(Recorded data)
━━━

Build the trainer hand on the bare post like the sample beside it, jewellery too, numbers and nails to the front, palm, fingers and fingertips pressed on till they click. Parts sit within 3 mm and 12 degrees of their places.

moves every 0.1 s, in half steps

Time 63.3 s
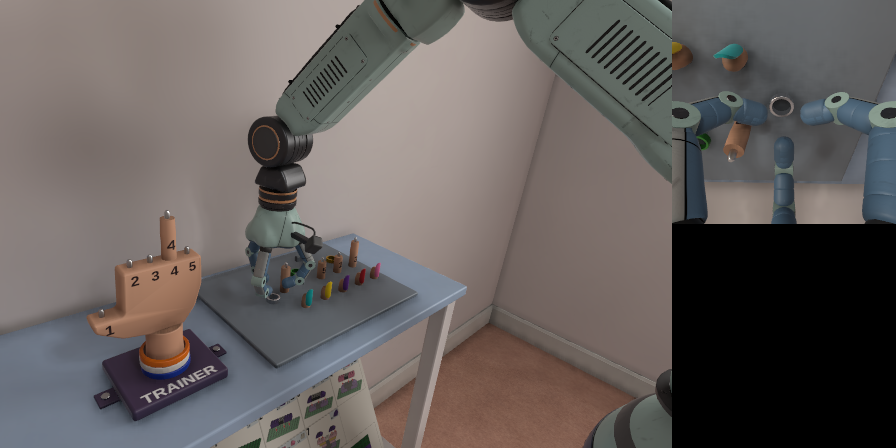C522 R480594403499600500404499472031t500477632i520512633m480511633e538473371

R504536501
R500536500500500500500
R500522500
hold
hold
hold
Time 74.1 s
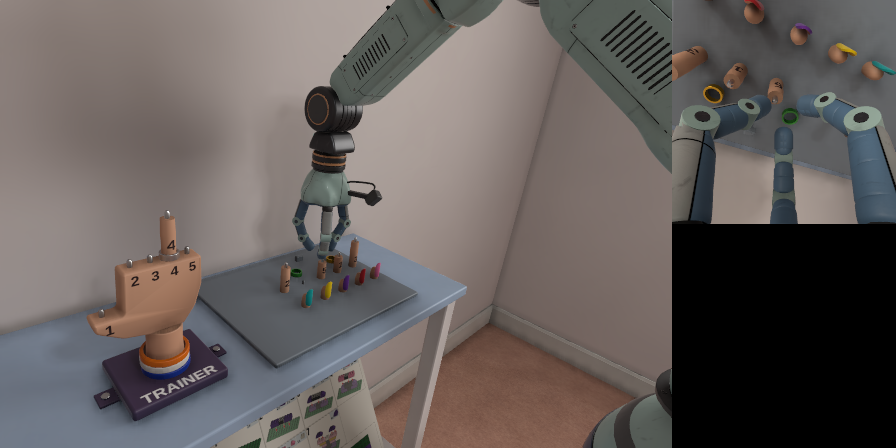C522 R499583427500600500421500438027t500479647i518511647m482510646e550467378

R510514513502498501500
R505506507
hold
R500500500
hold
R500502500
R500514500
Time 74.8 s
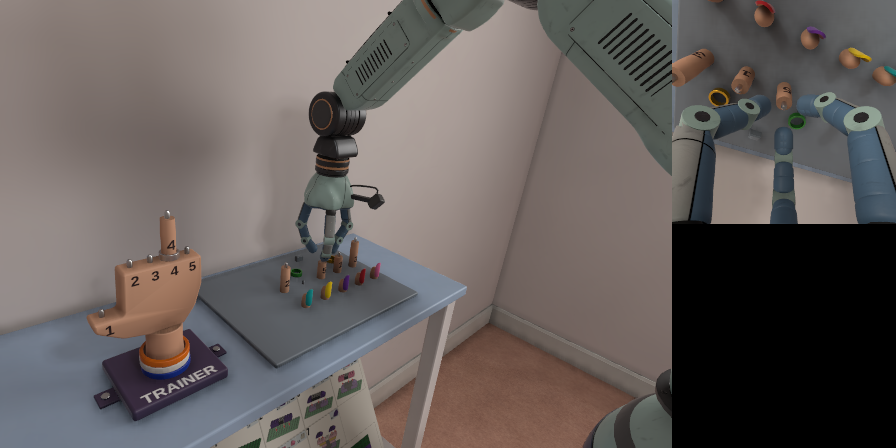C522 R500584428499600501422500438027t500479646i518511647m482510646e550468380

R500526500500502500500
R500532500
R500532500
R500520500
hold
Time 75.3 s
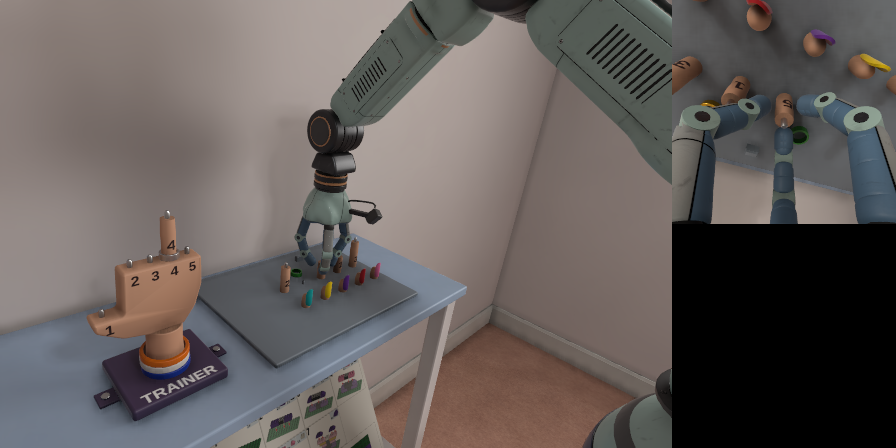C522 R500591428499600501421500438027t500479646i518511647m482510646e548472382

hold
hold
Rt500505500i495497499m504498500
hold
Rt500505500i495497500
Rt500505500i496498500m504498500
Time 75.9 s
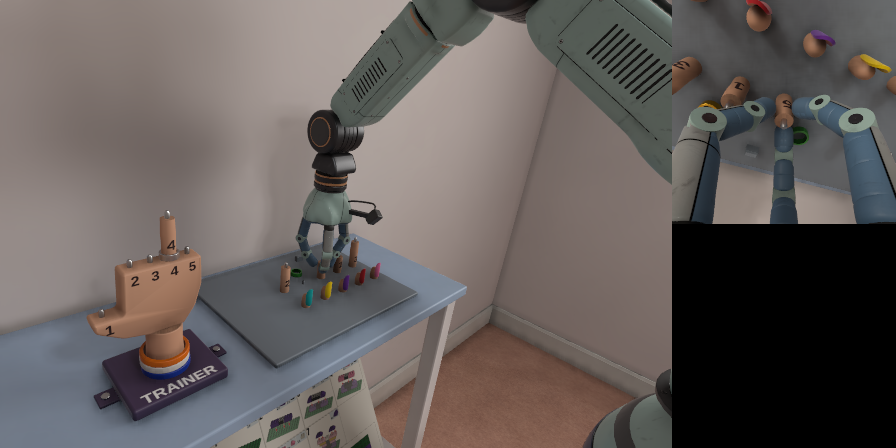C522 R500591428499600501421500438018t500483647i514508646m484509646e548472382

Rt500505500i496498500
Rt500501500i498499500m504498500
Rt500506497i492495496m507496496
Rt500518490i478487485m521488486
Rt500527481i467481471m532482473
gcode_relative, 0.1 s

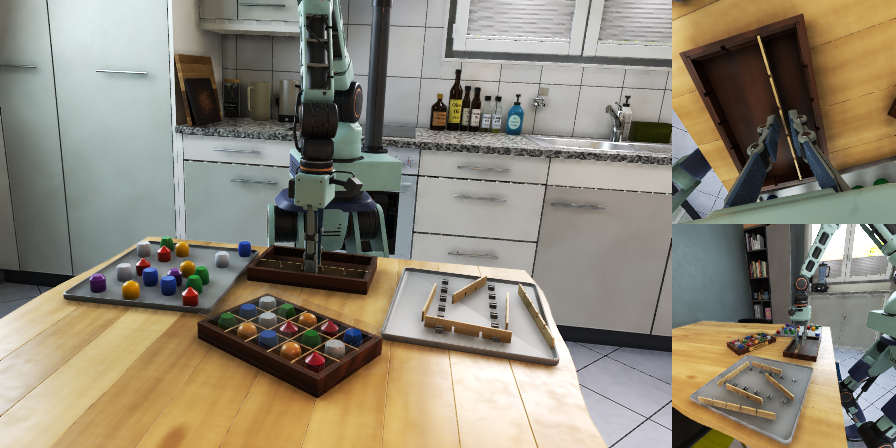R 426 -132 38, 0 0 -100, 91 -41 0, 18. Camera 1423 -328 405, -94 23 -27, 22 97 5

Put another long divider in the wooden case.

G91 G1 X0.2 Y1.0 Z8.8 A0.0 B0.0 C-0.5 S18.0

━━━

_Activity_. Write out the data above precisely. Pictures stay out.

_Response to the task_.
Build the trainer hand on the bare post like the sample beside it, jewellery too, numbers and nails to the front, palm, fingers and fingertips pressed on till they click. Parts sit within 3 mm and 12 degrees of their places.

moves every 0.1 s, in half steps

Time 63.3 s
C522 R480594403499600500404499472031t500477632i520512633m480511633e538473371

R504536501
R500536500500500500500
R500522500
hold
hold
hold
Time 74.1 s
C522 R499583427500600500421500438027t500479647i518511647m482510646e550467378

R510514513502498501500
R505506507
hold
R500500500
hold
R500502500
R500514500
Time 74.8 s
C522 R500584428499600501422500438027t500479646i518511647m482510646e550468380

R500526500500502500500
R500532500
R500532500
R500520500
hold
Time 75.3 s
C522 R500591428499600501421500438027t500479646i518511647m482510646e548472382

hold
hold
Rt500505500i495497499m504498500
hold
Rt500505500i495497500
Rt500505500i496498500m504498500
Time 75.9 s
C522 R500591428499600501421500438018t500483647i514508646m484509646e548472382

Rt500505500i496498500
Rt500501500i498499500m504498500
Rt500506497i492495496m507496496
Rt500518490i478487485m521488486
Rt500527481i467481471m532482473
gcode_relative, 0.1 s

R 426 -132 38, 0 0 -100, 91 -41 0, 18. Camera 1423 -328 405, -94 23 -27, 22 97 5

Put another long divider in the wooden case.

G91 G1 X0.2 Y1.0 Z8.8 A0.0 B0.0 C-0.5 S18.0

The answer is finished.